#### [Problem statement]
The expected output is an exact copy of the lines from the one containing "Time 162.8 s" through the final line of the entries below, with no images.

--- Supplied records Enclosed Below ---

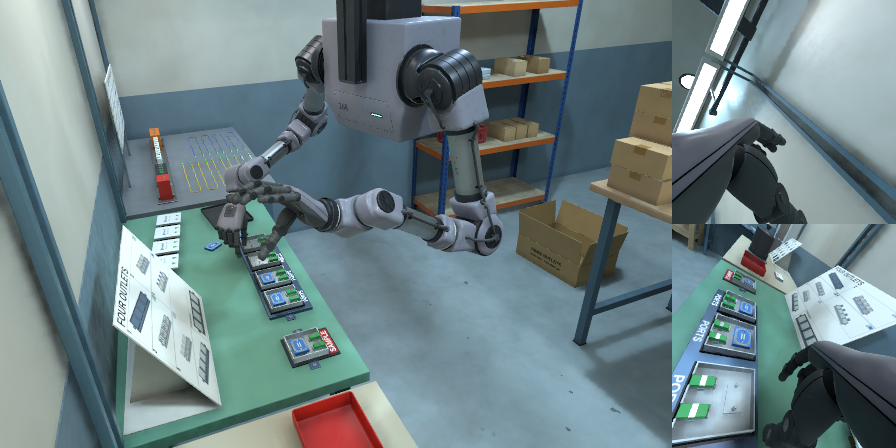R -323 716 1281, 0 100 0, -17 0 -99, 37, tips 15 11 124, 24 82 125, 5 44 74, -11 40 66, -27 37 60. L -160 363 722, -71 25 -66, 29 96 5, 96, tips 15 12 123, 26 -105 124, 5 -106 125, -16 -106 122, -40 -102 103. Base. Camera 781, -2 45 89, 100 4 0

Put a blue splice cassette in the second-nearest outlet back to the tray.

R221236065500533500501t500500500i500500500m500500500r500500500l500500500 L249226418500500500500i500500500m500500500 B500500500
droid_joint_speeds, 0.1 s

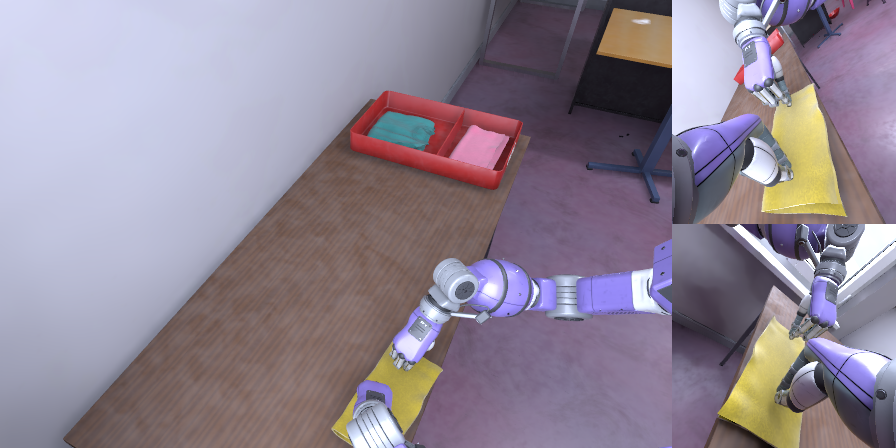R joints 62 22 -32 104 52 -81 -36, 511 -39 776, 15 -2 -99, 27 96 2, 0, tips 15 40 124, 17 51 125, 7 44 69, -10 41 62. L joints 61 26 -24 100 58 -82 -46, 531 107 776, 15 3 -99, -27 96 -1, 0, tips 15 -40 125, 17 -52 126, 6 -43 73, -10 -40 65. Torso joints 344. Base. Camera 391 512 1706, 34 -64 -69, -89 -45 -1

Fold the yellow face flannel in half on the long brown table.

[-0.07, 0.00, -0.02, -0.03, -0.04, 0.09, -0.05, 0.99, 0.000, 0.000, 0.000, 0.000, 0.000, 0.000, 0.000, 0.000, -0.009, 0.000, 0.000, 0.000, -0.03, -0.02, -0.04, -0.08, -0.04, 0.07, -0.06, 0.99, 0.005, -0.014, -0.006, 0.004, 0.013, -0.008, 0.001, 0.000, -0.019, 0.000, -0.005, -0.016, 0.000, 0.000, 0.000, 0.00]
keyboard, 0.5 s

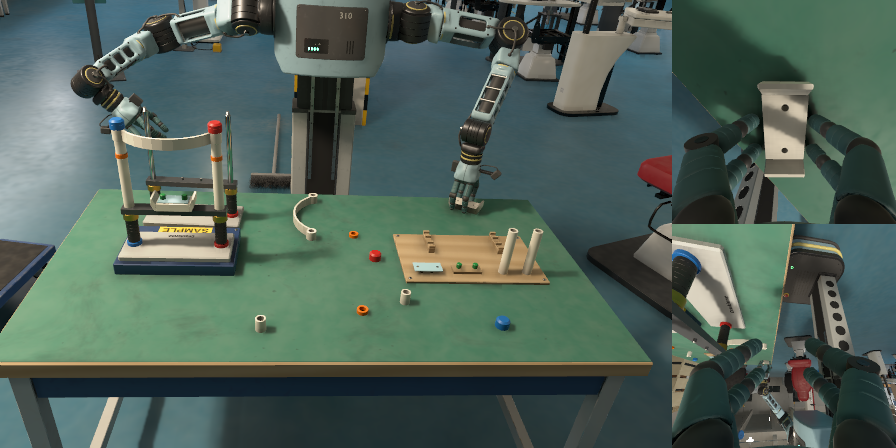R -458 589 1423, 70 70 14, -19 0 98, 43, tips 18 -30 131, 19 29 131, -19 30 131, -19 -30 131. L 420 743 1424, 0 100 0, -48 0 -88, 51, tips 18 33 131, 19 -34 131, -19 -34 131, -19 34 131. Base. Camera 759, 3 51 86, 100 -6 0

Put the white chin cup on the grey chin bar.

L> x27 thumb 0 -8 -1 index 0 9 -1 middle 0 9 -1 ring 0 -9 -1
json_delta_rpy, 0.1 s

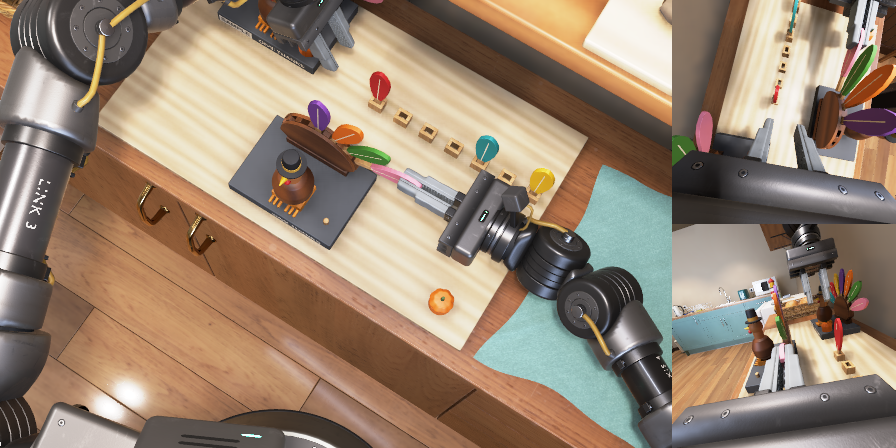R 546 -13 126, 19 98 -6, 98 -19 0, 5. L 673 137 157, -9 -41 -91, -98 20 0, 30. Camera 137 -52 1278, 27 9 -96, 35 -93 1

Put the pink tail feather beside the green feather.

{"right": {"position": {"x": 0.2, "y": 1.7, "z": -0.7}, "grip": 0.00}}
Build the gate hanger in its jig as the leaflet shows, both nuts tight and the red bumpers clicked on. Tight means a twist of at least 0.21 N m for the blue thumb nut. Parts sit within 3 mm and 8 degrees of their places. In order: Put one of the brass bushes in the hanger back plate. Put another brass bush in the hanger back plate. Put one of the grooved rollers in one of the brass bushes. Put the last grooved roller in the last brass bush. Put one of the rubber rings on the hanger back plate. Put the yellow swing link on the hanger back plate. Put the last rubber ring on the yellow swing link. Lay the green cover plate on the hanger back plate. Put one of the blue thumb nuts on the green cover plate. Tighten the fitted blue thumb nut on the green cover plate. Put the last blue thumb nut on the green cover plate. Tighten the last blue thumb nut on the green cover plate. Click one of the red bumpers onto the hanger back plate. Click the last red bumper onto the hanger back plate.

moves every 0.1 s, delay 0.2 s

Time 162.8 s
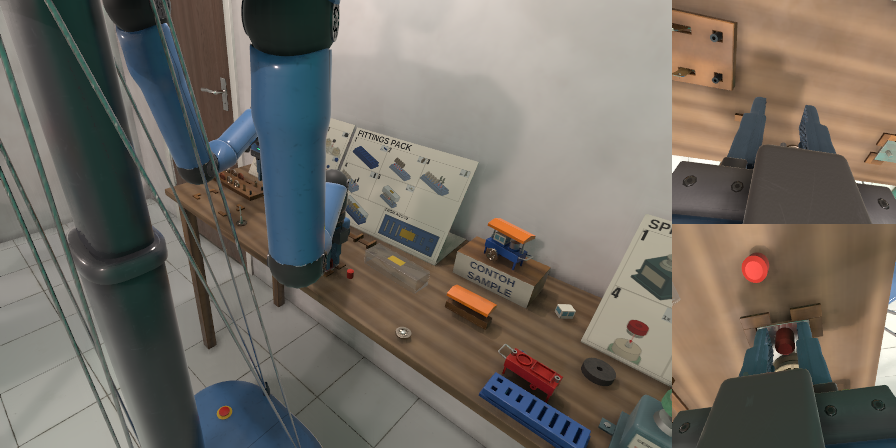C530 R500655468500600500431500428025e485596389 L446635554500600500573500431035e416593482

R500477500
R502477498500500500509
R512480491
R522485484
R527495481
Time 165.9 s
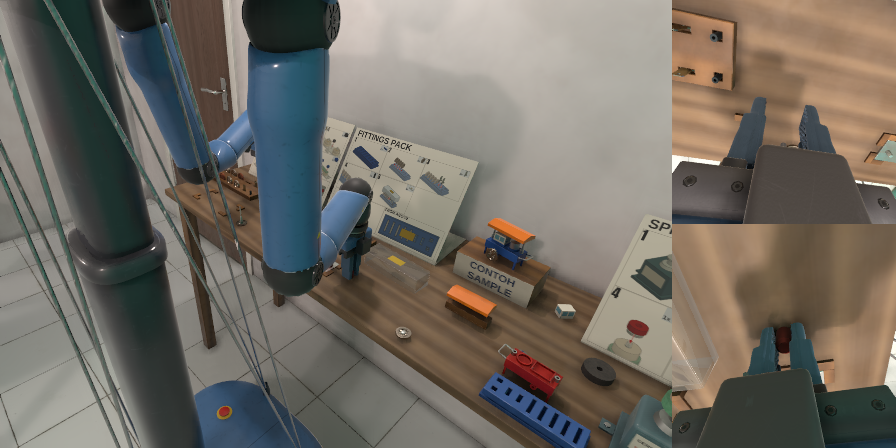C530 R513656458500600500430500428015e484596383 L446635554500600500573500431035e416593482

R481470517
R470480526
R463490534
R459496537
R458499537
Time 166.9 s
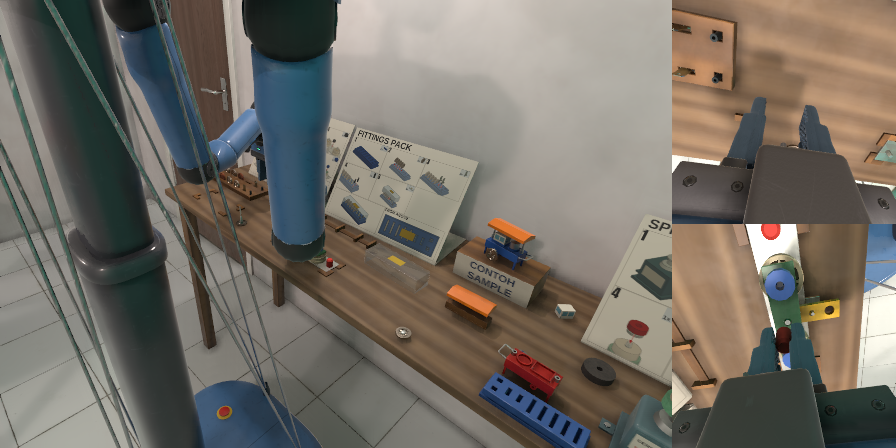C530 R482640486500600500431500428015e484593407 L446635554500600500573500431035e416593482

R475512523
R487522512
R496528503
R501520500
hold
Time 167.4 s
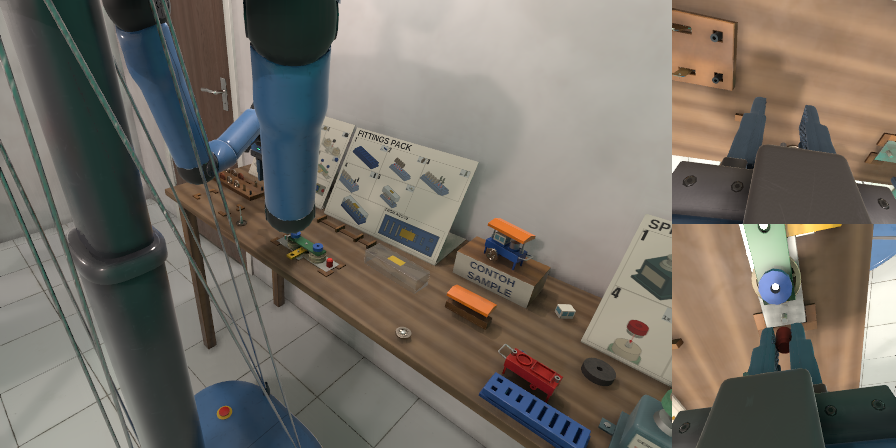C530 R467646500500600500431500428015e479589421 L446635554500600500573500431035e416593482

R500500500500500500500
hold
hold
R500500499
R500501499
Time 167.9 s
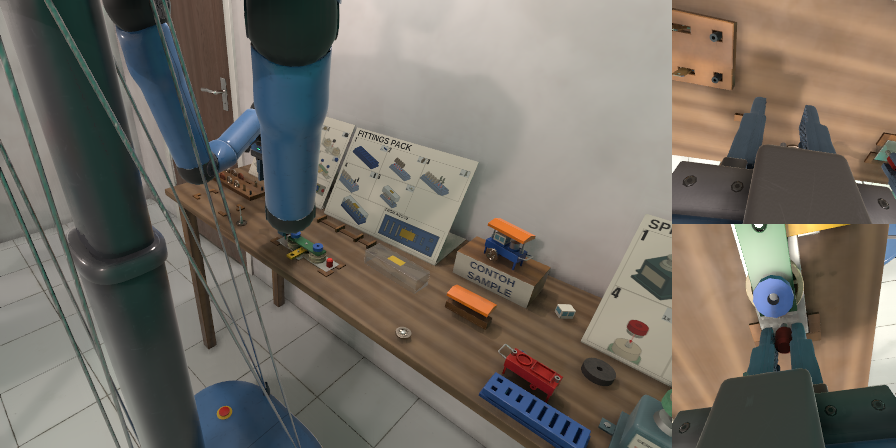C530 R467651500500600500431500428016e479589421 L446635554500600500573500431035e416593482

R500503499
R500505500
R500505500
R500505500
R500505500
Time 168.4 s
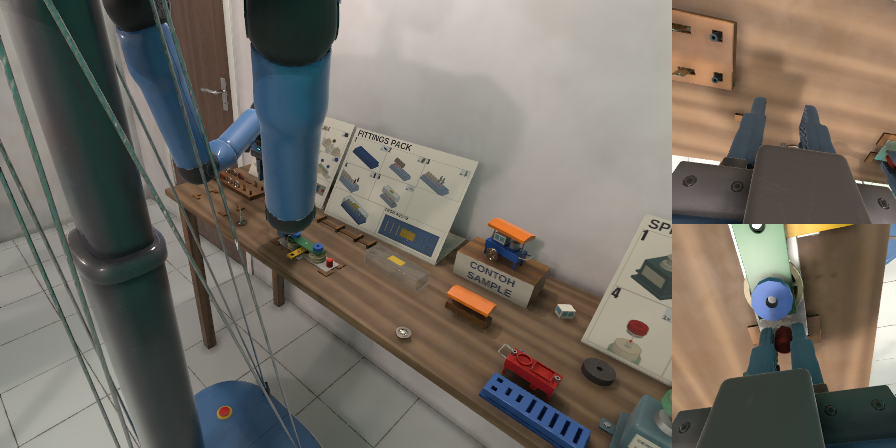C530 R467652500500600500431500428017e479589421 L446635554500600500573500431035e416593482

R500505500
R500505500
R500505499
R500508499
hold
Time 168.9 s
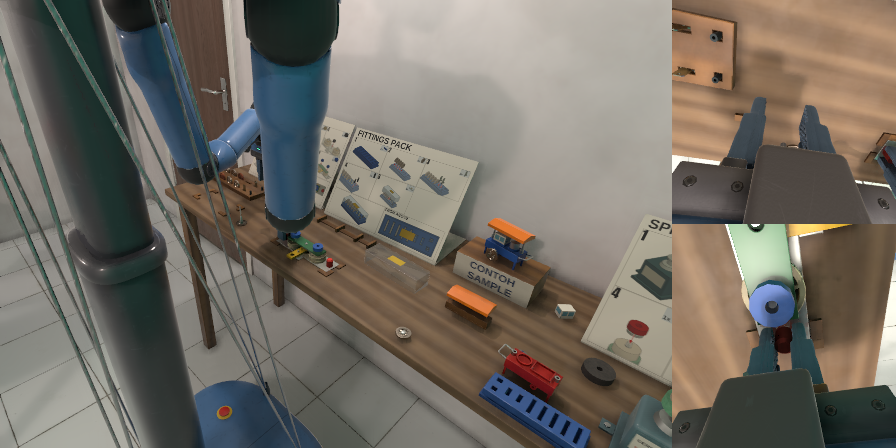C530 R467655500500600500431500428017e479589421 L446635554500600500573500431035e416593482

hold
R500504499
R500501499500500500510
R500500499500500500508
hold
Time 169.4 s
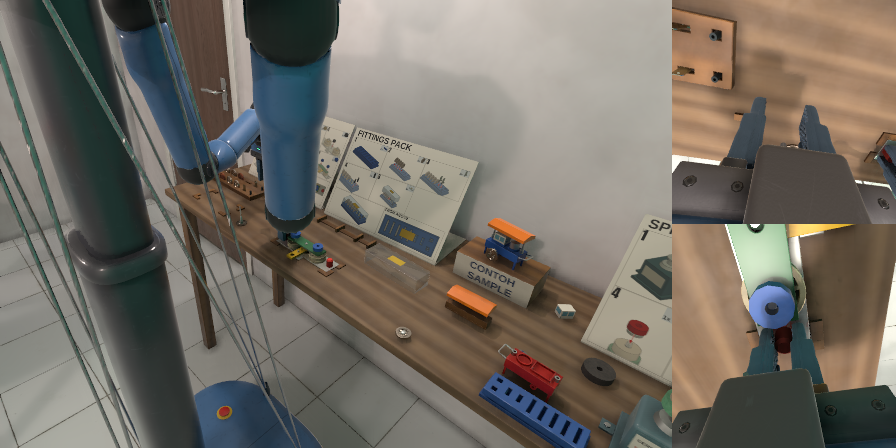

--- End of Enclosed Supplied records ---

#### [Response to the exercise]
Time 162.8 s
C530 R500655468500600500431500428025e485596389 L446635554500600500573500431035e416593482

R500477500
R502477498500500500509
R512480491
R522485484
R527495481
Time 165.9 s
C530 R513656458500600500430500428015e484596383 L446635554500600500573500431035e416593482

R481470517
R470480526
R463490534
R459496537
R458499537
Time 166.9 s
C530 R482640486500600500431500428015e484593407 L446635554500600500573500431035e416593482

R475512523
R487522512
R496528503
R501520500
hold
Time 167.4 s
C530 R467646500500600500431500428015e479589421 L446635554500600500573500431035e416593482

R500500500500500500500
hold
hold
R500500499
R500501499
Time 167.9 s
C530 R467651500500600500431500428016e479589421 L446635554500600500573500431035e416593482

R500503499
R500505500
R500505500
R500505500
R500505500
Time 168.4 s
C530 R467652500500600500431500428017e479589421 L446635554500600500573500431035e416593482

R500505500
R500505500
R500505499
R500508499
hold
Time 168.9 s
C530 R467655500500600500431500428017e479589421 L446635554500600500573500431035e416593482

hold
R500504499
R500501499500500500510
R500500499500500500508
hold
Time 169.4 s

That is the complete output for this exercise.